With that Jeff turned and headed toward the front door, I assume to go to work, but really, I have no idea where he is going. At this point, I don’t even want to go to work. So I picked up the phone and called my boss. I told him I was sick and needed a couple of days. What I really need is some sanity.
I went upstairs, got out of my uniform and into my sweatpants with a baggy shirt. I laid upon my bed and cried.
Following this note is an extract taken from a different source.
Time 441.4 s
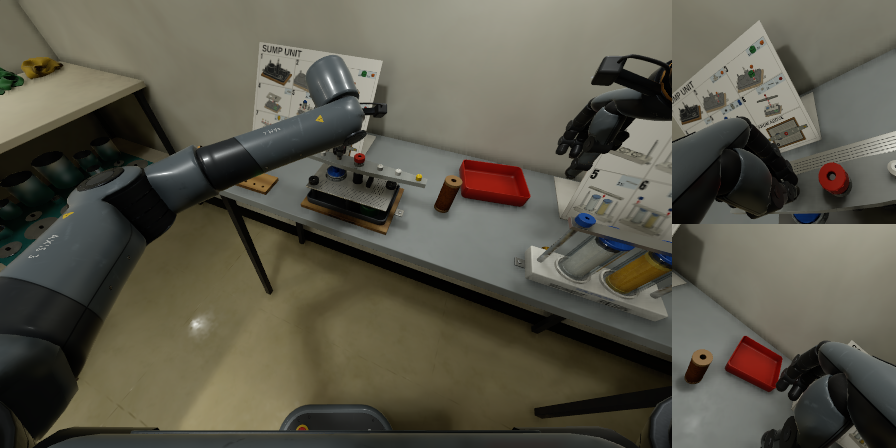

Then I slept. I got up thinking it was all a bad dream. Went downstairs for some coffee. Couldn’t bring myself to drink it at all. Then back to bed. I was awaken by the sounds of my babies coming home from school. I laid in bed a while more.
Jeff came to dinner just like he said he would. The blowup between him and Ben was very scary. Jennifer is in Ben’s class. They will be graduating together this year. Judy is still crying as I write this. I called a few lawyers today. I am not just signing divorce papers without some idea of what I am signing.
I am sure after I get a good nights sleep maybe the shock of it all will diminish. I still feel like I have the flu. I need to let this all sink in. Tomorrow, I will call my parents and friends. Today, I just can’t deal with anything. Emotions have gotten the better of me. I guess I will head back to sleep. I pray this is just a bad dream and I awaken soon.